Vito Spatafore: (After Finn has seen Vito performing oral sex on a male security guard in the morning) Badan. Sound like a racehorse pissin' in there.
Finn DeTrolio: Hey, how's it goin'?
Vito Spatafore: You know, I never asked you what your last name is.
Finn DeTrolio: It's DeTrolio.
Vito Spatafore: Finn DeTrolio, my arch nemesis. Enjoyin' yourself here?
Finn DeTrolio: It's alright.
Vito Spatafore: I keep tellin' you, you shouldn't work so hard. Long hours.

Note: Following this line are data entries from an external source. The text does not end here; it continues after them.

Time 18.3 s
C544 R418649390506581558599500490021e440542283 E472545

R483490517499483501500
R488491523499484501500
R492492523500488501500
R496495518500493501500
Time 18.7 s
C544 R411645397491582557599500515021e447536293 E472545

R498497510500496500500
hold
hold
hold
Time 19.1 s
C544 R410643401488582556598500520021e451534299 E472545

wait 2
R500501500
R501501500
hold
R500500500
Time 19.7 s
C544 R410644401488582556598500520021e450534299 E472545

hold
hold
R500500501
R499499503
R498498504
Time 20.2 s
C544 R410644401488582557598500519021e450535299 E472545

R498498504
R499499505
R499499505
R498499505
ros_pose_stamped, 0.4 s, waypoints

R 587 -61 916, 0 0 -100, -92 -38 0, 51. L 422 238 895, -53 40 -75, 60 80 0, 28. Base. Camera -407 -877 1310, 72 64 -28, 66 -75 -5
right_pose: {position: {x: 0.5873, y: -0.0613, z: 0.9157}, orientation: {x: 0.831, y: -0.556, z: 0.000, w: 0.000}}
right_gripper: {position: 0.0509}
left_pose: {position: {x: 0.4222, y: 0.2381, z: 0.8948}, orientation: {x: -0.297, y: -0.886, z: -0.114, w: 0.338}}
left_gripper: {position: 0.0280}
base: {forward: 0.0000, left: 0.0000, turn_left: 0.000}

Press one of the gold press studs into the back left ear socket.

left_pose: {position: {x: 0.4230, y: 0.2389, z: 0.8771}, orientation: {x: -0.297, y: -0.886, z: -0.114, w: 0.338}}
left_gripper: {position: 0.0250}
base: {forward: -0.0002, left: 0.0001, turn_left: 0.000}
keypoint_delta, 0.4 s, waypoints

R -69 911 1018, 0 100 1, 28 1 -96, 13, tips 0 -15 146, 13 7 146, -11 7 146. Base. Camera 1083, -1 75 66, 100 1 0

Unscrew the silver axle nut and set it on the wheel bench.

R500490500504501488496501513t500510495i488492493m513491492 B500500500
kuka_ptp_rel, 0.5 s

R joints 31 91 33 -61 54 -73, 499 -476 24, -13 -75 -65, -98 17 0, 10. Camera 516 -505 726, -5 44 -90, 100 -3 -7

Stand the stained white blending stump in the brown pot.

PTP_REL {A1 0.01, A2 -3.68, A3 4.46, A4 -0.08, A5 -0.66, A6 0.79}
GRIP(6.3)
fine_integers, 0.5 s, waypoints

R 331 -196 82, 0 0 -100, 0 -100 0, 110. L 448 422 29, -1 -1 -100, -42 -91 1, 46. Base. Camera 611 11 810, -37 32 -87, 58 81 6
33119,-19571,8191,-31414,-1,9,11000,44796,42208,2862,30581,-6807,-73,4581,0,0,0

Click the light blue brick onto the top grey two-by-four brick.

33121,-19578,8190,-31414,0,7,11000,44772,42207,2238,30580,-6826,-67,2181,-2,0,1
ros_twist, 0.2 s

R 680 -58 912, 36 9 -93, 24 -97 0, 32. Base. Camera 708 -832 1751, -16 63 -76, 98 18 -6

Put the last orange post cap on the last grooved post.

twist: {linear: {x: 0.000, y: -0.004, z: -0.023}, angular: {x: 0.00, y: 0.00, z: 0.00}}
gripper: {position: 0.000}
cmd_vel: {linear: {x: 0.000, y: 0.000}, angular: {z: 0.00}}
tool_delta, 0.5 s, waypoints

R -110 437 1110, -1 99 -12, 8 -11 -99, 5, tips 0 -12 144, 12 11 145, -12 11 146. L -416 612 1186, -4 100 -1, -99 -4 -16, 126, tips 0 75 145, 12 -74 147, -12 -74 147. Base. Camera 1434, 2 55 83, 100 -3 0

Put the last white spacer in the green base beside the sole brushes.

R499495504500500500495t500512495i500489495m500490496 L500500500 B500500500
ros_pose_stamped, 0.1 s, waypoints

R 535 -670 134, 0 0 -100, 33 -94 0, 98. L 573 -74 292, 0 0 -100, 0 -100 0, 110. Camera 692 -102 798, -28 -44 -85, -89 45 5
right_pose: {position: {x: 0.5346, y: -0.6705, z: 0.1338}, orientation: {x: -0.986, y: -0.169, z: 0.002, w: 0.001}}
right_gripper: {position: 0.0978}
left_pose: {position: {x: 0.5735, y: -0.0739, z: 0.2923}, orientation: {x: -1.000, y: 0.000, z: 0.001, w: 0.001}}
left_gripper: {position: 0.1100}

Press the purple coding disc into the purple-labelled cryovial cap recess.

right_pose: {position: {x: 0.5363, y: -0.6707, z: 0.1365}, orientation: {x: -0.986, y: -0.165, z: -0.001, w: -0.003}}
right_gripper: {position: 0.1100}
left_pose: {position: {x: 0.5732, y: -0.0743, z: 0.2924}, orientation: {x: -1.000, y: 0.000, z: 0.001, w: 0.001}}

This fuckin' heat. Plus you came in so early today.
Finn DeTrolio: I just do what the job is.
Vito Spatafore: Good. You're strong. That helps. You know you can call me Vito.
Finn DeTrolio: Yeah...I..I know.
Vito Spatafore: So say it. Lemme hear you say, "what's up, Vito?"
Finn DeTrolio: What's up, Vito?
Vito Spatafore: Not much, Finn. 'Cept I got a little surprise for ya. Two tickets to see your Padres take a beatin' from the Yanks tonight.
Finn DeTrolio: Whoah...shit...
Vito Spatafore: Third base line, plus it's bat night.
Finn DeTrolio: That's really nice, Vito, but I..I don't know if I can-
Vito Spatafore: Don't pull that aw-shucks shit with me! You're fuckin' goin'! I'll see you under the bat tonight, seven sharp. And I don't like to miss the National Anthem.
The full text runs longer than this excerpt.